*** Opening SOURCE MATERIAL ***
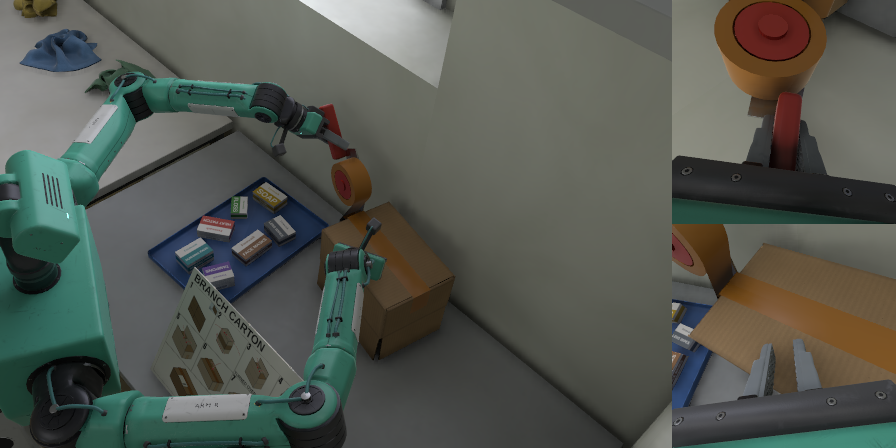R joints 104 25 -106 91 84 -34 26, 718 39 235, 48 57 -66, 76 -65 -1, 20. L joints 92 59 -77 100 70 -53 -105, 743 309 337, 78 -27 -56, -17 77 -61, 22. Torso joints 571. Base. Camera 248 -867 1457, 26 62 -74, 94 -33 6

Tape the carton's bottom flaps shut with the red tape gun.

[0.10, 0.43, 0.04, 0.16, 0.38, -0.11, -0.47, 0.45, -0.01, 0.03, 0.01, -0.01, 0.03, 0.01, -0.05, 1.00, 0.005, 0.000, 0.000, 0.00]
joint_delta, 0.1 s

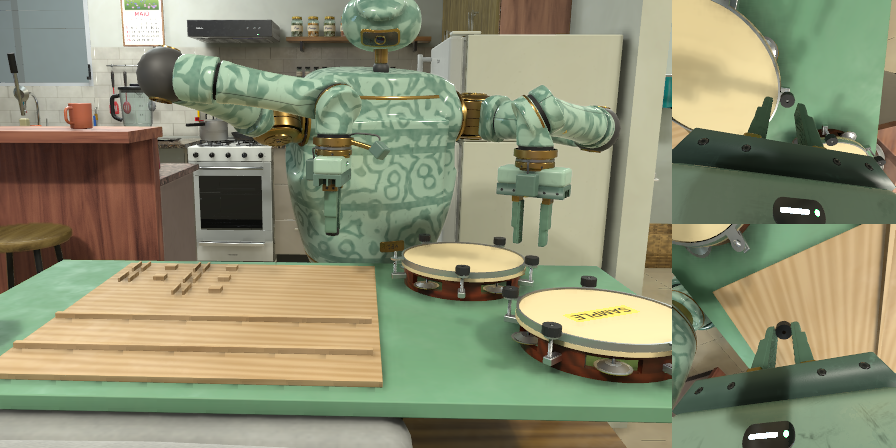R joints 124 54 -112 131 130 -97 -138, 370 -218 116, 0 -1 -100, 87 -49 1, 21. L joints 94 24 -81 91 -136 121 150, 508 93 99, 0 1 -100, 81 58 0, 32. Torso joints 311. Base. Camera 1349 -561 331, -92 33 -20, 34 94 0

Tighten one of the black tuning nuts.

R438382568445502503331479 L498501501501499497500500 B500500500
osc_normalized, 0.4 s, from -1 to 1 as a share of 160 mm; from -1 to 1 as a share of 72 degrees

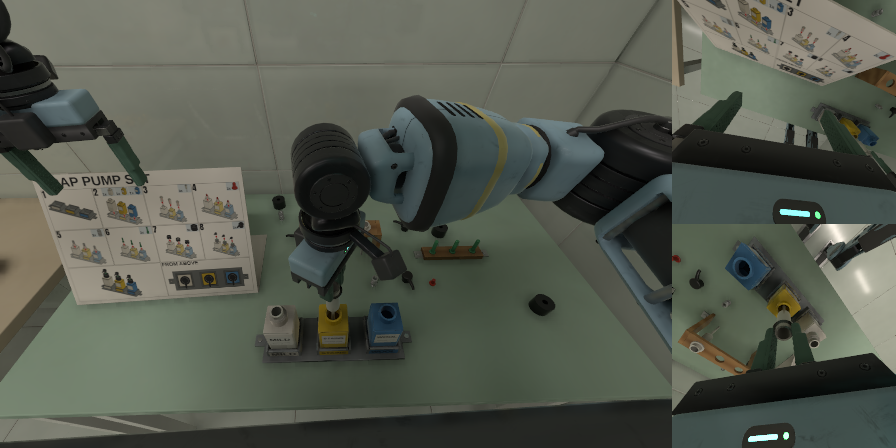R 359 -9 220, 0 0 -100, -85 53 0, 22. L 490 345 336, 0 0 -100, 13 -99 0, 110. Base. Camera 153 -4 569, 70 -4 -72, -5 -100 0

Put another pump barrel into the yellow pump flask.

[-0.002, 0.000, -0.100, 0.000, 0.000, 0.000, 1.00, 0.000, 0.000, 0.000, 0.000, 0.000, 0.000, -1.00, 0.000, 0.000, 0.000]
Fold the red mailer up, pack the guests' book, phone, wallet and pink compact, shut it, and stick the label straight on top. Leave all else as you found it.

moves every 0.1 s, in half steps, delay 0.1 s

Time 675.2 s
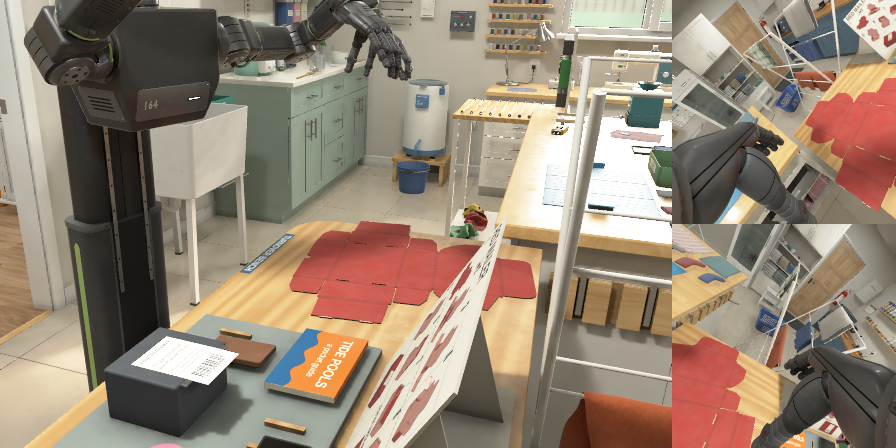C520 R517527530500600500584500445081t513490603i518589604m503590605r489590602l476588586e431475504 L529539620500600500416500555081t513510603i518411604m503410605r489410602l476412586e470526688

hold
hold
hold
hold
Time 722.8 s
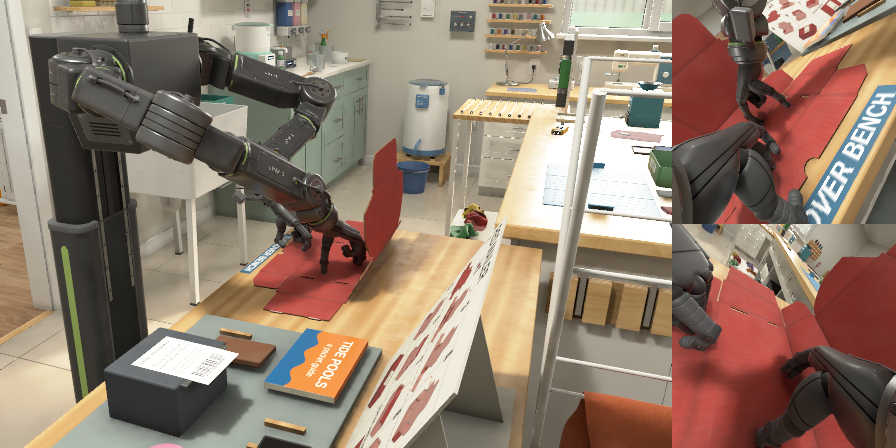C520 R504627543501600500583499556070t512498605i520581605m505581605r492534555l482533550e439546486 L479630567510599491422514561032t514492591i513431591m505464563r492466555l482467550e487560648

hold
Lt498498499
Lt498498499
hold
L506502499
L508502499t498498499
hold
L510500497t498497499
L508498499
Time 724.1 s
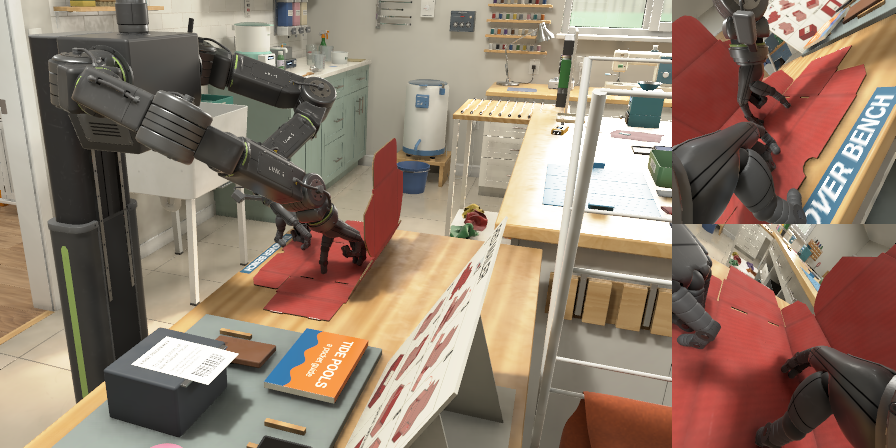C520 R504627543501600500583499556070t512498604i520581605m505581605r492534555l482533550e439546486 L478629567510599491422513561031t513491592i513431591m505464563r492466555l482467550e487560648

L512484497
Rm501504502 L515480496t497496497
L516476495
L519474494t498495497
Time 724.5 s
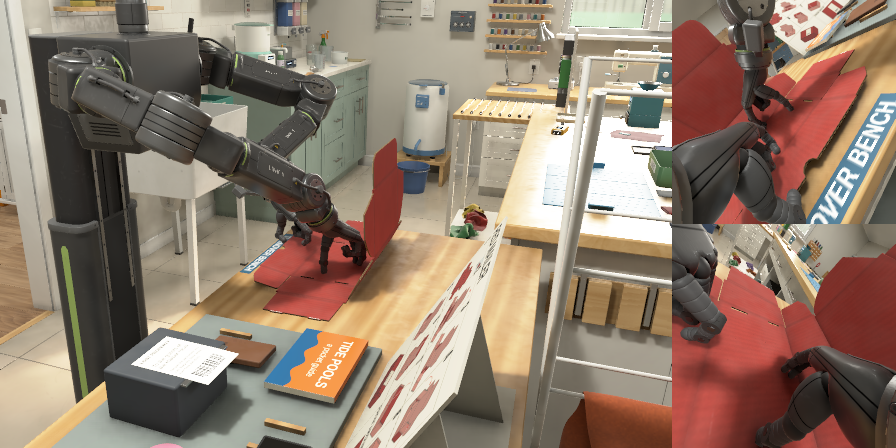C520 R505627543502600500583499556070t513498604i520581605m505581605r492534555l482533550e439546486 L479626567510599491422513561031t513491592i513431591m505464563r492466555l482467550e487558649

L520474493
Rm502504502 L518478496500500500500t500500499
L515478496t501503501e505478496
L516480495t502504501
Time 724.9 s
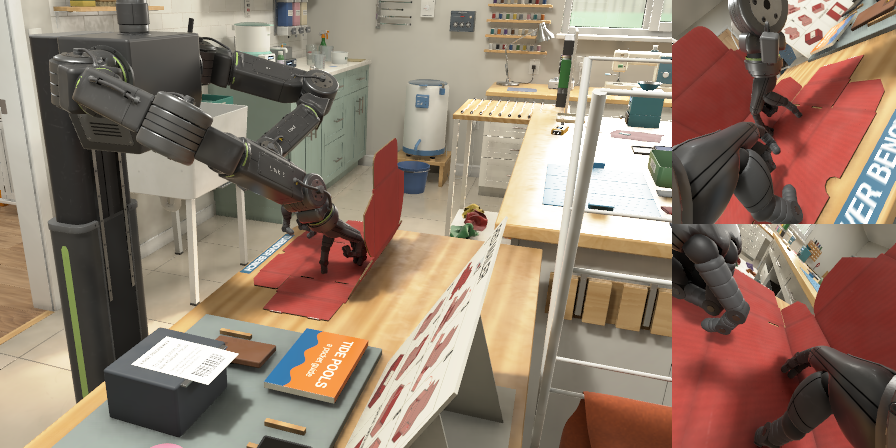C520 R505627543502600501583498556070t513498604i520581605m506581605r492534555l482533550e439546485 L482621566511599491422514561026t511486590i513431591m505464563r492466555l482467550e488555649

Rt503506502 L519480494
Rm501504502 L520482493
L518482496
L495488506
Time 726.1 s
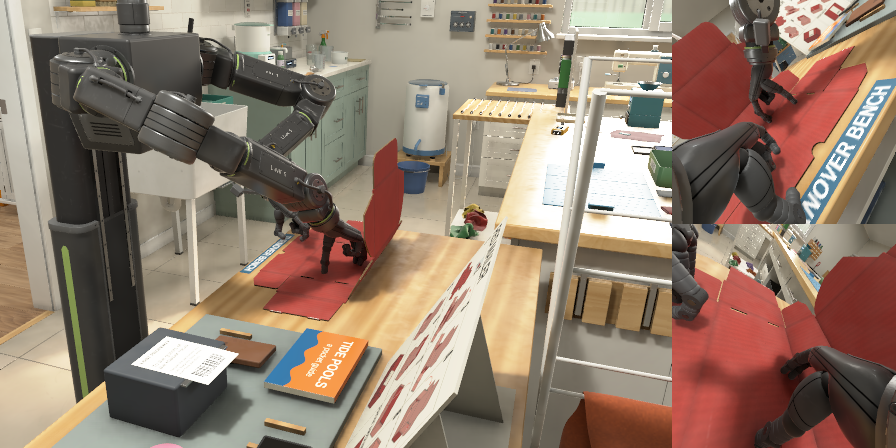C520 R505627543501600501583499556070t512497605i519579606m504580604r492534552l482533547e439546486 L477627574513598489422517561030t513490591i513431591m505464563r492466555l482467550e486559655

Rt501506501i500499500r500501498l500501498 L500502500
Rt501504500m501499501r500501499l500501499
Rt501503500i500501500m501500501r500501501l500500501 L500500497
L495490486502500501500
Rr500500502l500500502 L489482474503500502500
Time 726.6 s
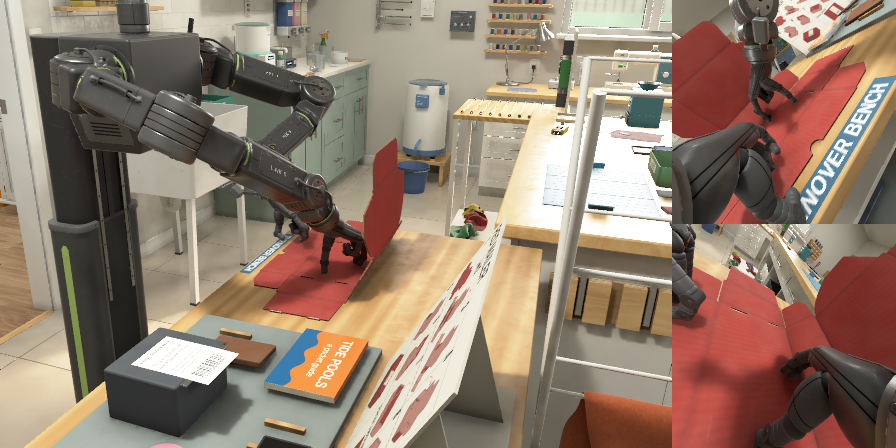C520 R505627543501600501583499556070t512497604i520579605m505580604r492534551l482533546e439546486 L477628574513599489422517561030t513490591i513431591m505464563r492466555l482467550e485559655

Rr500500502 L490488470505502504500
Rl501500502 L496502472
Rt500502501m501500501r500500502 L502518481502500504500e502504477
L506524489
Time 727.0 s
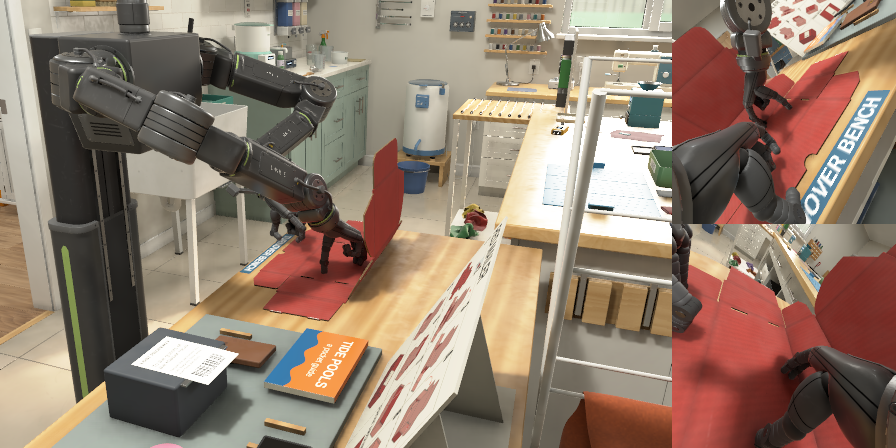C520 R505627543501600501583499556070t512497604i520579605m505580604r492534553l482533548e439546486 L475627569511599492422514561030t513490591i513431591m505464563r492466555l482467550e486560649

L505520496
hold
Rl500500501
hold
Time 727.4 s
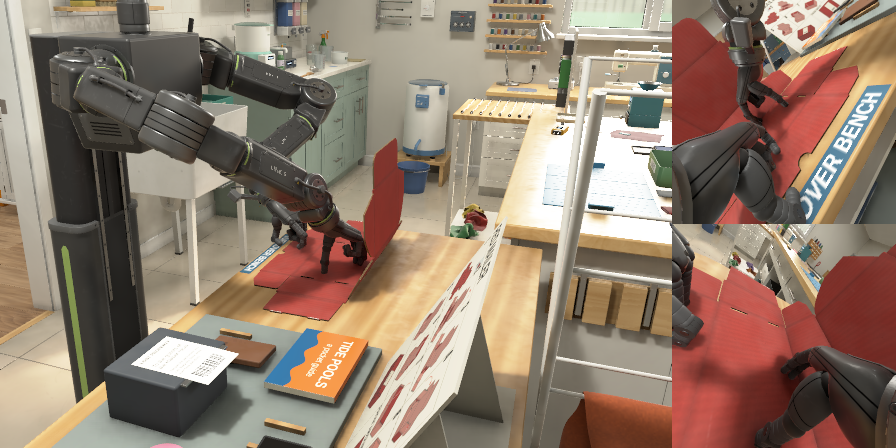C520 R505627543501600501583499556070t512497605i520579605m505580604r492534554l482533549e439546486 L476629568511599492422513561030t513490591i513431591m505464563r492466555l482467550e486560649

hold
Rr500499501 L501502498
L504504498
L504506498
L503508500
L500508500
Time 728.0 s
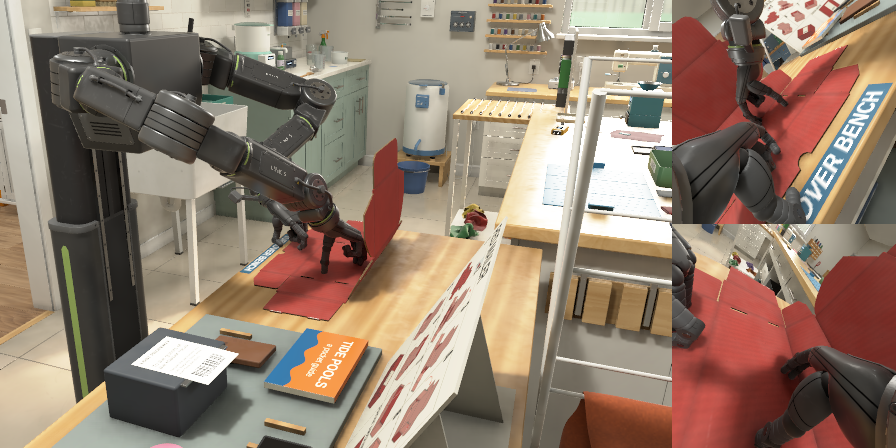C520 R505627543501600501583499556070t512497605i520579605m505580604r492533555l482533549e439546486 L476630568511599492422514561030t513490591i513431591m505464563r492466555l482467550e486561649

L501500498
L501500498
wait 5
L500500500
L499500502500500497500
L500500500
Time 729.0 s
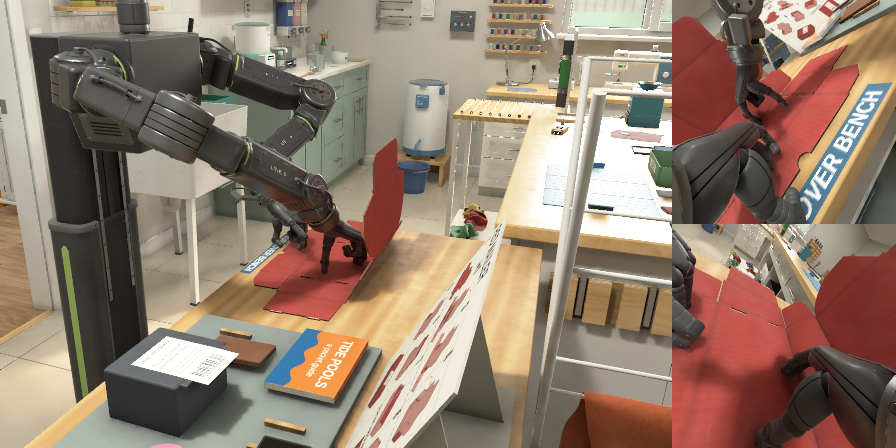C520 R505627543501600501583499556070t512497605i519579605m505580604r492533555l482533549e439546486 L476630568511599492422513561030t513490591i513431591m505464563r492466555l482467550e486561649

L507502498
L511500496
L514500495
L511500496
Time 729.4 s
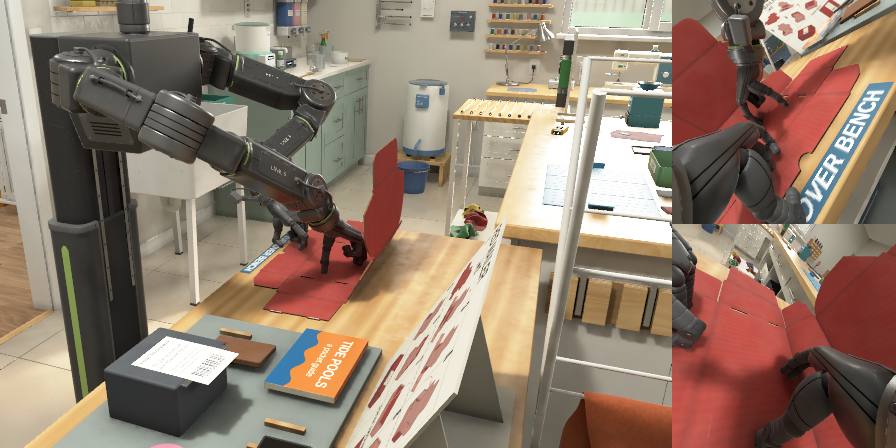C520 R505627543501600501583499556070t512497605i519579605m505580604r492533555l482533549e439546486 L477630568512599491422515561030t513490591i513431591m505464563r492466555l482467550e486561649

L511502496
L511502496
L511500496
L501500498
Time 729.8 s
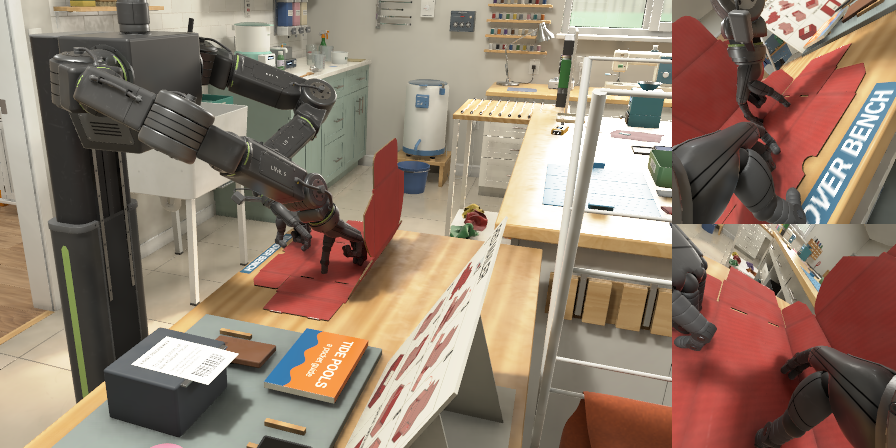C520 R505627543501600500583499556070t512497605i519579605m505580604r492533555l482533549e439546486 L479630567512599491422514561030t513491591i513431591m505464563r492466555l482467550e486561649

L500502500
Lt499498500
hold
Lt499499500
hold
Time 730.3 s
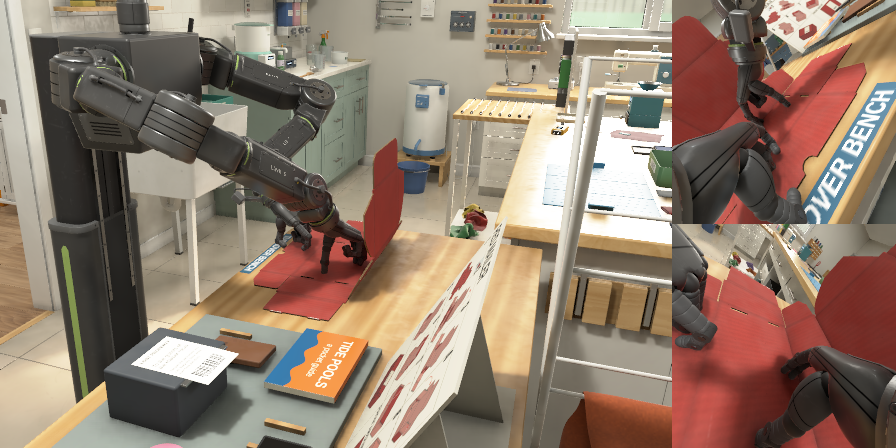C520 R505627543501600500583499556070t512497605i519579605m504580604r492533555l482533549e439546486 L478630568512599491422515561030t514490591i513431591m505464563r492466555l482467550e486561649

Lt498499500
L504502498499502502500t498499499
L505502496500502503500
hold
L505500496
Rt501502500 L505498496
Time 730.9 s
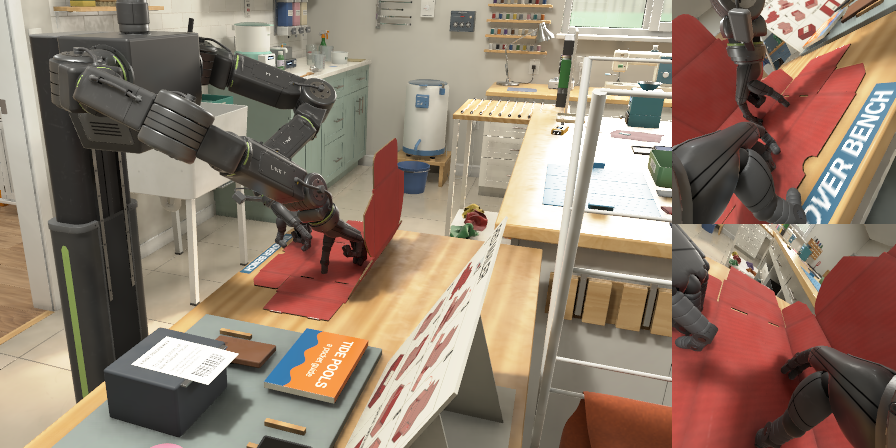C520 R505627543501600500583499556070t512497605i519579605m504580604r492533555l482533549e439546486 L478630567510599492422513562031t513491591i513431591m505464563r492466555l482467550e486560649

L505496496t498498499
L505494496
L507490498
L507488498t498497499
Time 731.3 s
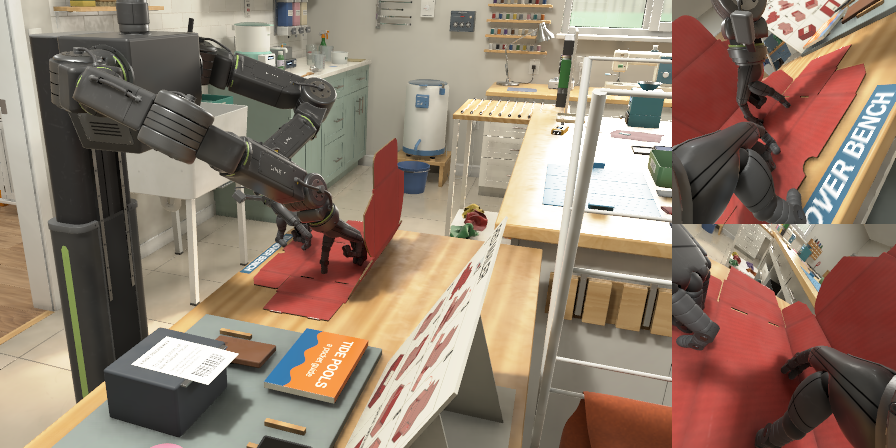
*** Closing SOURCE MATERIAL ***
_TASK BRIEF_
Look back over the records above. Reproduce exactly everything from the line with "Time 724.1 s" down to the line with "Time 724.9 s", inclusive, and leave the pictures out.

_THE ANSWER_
Time 724.1 s
C520 R504627543501600500583499556070t512498604i520581605m505581605r492534555l482533550e439546486 L478629567510599491422513561031t513491592i513431591m505464563r492466555l482467550e487560648

L512484497
Rm501504502 L515480496t497496497
L516476495
L519474494t498495497
Time 724.5 s
C520 R505627543502600500583499556070t513498604i520581605m505581605r492534555l482533550e439546486 L479626567510599491422513561031t513491592i513431591m505464563r492466555l482467550e487558649

L520474493
Rm502504502 L518478496500500500500t500500499
L515478496t501503501e505478496
L516480495t502504501
Time 724.9 s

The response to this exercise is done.